How loyal insurance customers can pay higher rates

If you fail to regularly shop around for the best price on homeowner and auto insurance, you're likely to get PO'ed -- "price optimized" -- and end up paying significantly more for your policies, according to a new warning from the Consumer Federation of America.

Four years ago, experts at consulting firm Towers Watson urged property insurers to boost profitability by examining "the elasticity of demand" for their products. Translation: If you can raise prices without having customers jump ship, do it.

As insurers tip-toed into price optimization, they discovered what most of us already know: Inertia is a powerful thing. Most consumers accepted modest annual rate hikes without balking.

Now, roughly half of large insurers are price optimizing their policies by imposing incremental rate increases on existing customers year after year, said J. Robert Hunter, director of insurance at Consumer Federation of America. Those hikes have nothing to do with the risk or cost of your policy, so they're completely arbitrary, he adds. And an increasing number of small insurers are planning to jump on the bandwagon.
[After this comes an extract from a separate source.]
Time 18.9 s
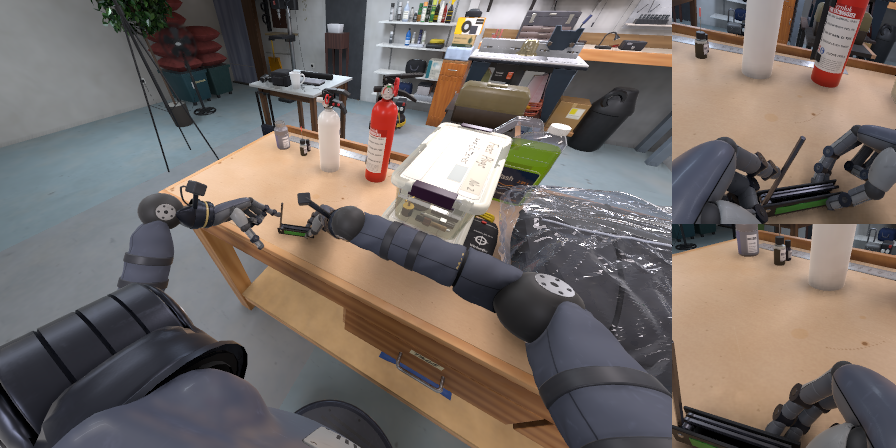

That means consumers who have remained with the same insurer for several years are likely to see their premium costs creep up on both auto and home insurance policies. But those who shop around and find a better price get better rates -- whether they deserve them or not. That's because consumers who announce plans to jump ship are likely to have their existing insurer offer to cut their premiums to the competitor's price -- or below -- to avoid losing the customer.

"We estimate that as many as 25% of consumers are getting PO'ed," said Hunter, who wrote a letter last summer to state insurance regulators to object to the practice.

Because the premium hikes encouraged by price optimization strategies have nothing to do with the risk or cost of the policy, Hunter argues the practice is discriminatory. However, it remains legal in most states. Thus, the only thing consumers can do to combat it is to comparison shop.

Do you have to shop every year? Not necessarily, said Hunter. Shop every other year, or whenever your premiums drift upward, despite having no new factors -- such as recent claims, new tickets or accidents -- to account for the higher price.

Most state insurance commissioners make shopping easier by providing cost comparisons for sample policies. You can find your state's insurance department through the National Association of Insurance Commissioner's website, and click through to find your state's shopping tool.

Hunter suggests you call the four lowest-cost providers in the survey and ask for quotes, making sure that you're getting quotes for a policy that's got the identical coverage to what you've got. (Pull out a copy of your existing policy, which shows coverage limits and optional coverages for everything from bodily injury liability to comprehensive, uninsured motorist and car rental coverage.)

Before you switch to the lowest-cost carrier, also look up the insurer's complaint history on your state's insurance site, Hunter says. A good complaint record is this industry's quality standard, he notes. Don't go with the lowest-priced company if it's going to be a nightmare when you have a claim.

Finally, if you find a better rate, call your existing insurer to tell it you'll be moving your coverage. If the insurer immediately offers a better price, said Hunter, you had been PO'ed.